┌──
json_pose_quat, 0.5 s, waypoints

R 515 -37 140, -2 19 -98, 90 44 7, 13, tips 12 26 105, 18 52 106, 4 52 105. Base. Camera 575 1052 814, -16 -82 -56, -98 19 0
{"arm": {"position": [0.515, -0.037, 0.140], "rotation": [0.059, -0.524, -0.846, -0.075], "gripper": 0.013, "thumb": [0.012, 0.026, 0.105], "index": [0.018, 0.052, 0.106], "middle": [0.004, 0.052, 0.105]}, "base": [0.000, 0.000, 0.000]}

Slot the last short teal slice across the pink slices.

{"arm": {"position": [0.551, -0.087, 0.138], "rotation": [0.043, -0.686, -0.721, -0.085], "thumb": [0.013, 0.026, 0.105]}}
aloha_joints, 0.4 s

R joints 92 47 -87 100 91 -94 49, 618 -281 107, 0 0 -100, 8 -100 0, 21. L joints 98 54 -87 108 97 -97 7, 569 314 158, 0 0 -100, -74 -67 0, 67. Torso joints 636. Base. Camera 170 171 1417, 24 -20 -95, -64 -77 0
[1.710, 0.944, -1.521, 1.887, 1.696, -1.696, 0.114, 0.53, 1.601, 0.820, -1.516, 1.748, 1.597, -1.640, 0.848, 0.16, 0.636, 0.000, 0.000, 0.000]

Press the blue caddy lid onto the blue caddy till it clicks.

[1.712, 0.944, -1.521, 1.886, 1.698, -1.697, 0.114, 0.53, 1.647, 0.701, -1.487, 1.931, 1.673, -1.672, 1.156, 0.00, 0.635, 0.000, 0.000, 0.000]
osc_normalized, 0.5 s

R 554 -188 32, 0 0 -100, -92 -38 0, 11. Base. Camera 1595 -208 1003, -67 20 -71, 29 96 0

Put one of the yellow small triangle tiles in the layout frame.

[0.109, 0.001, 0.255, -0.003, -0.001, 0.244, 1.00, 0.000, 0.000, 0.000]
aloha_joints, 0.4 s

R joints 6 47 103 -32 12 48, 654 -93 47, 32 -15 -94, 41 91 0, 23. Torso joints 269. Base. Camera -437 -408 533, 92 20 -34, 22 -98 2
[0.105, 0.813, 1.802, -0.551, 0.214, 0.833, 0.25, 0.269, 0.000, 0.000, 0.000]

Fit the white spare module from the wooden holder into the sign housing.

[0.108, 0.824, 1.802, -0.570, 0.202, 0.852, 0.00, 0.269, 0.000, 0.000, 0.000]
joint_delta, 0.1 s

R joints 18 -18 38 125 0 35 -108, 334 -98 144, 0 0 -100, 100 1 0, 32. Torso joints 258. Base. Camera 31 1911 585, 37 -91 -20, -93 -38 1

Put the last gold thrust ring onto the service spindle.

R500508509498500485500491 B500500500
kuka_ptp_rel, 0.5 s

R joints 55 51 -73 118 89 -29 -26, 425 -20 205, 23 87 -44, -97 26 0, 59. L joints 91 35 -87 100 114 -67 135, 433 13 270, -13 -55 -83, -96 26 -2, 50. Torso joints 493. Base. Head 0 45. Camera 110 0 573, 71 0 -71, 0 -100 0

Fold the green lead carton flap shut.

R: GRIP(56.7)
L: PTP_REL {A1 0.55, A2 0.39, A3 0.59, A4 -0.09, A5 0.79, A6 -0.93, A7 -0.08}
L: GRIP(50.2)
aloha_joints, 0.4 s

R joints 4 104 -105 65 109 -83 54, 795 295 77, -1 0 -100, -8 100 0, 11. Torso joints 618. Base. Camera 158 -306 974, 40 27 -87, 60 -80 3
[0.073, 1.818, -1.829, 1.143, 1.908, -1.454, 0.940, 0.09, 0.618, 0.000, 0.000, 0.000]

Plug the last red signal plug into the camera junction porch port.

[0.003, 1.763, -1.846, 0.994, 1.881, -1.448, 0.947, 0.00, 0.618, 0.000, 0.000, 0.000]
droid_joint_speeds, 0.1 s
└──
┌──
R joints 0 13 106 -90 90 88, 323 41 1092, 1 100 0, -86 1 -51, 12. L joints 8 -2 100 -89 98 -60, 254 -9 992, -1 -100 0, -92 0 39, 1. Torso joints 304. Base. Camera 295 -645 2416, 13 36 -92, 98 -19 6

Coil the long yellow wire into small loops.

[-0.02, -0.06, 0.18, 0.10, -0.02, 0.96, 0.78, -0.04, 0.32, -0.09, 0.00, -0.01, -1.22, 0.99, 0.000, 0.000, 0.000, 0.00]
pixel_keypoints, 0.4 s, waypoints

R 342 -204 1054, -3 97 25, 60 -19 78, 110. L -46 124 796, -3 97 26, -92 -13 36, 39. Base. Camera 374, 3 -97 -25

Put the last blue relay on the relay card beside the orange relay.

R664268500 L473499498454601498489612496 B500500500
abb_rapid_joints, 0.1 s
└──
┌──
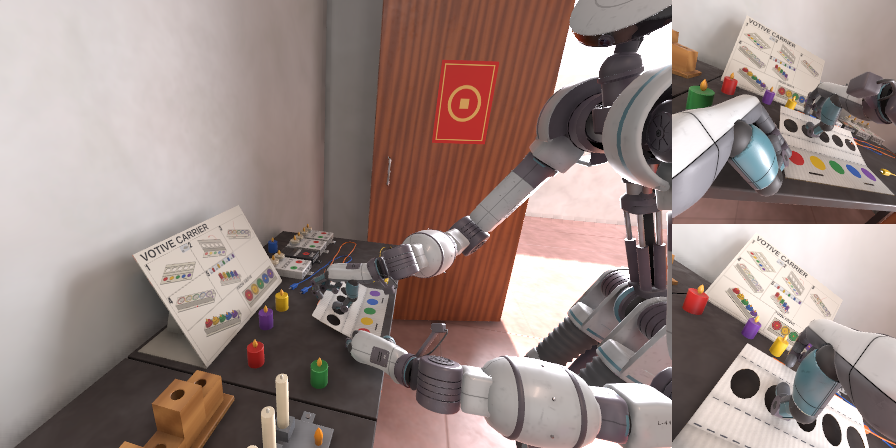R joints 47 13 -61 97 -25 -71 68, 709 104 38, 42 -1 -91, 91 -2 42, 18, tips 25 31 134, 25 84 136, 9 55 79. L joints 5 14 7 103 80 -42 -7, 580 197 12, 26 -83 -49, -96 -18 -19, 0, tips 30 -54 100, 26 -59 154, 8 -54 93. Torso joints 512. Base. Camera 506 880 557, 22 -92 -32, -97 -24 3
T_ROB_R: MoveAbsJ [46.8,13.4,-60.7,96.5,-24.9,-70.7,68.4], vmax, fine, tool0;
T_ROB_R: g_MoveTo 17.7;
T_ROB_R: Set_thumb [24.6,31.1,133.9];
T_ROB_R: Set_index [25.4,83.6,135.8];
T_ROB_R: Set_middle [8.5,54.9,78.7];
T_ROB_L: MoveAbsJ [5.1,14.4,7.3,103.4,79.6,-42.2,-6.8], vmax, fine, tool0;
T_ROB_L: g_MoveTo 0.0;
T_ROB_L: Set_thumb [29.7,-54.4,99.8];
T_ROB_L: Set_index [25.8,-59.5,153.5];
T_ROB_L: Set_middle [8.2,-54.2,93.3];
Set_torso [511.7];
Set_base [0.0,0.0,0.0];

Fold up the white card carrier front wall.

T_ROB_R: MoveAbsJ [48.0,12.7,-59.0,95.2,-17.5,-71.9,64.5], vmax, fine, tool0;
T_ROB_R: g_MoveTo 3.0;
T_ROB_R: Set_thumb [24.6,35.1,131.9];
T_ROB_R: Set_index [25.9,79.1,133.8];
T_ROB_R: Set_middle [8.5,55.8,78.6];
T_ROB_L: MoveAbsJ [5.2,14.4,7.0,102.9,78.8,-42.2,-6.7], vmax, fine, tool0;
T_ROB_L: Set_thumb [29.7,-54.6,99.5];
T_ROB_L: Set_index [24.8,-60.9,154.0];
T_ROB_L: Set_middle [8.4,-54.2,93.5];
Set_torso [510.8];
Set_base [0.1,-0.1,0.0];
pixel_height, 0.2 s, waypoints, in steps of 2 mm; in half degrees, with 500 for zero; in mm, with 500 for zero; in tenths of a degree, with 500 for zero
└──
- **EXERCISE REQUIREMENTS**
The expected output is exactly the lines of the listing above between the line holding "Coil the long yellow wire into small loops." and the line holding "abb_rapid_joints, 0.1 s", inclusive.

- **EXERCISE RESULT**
Coil the long yellow wire into small loops.

[-0.02, -0.06, 0.18, 0.10, -0.02, 0.96, 0.78, -0.04, 0.32, -0.09, 0.00, -0.01, -1.22, 0.99, 0.000, 0.000, 0.000, 0.00]
pixel_keypoints, 0.4 s, waypoints

R 342 -204 1054, -3 97 25, 60 -19 78, 110. L -46 124 796, -3 97 26, -92 -13 36, 39. Base. Camera 374, 3 -97 -25

Put the last blue relay on the relay card beside the orange relay.

R664268500 L473499498454601498489612496 B500500500
abb_rapid_joints, 0.1 s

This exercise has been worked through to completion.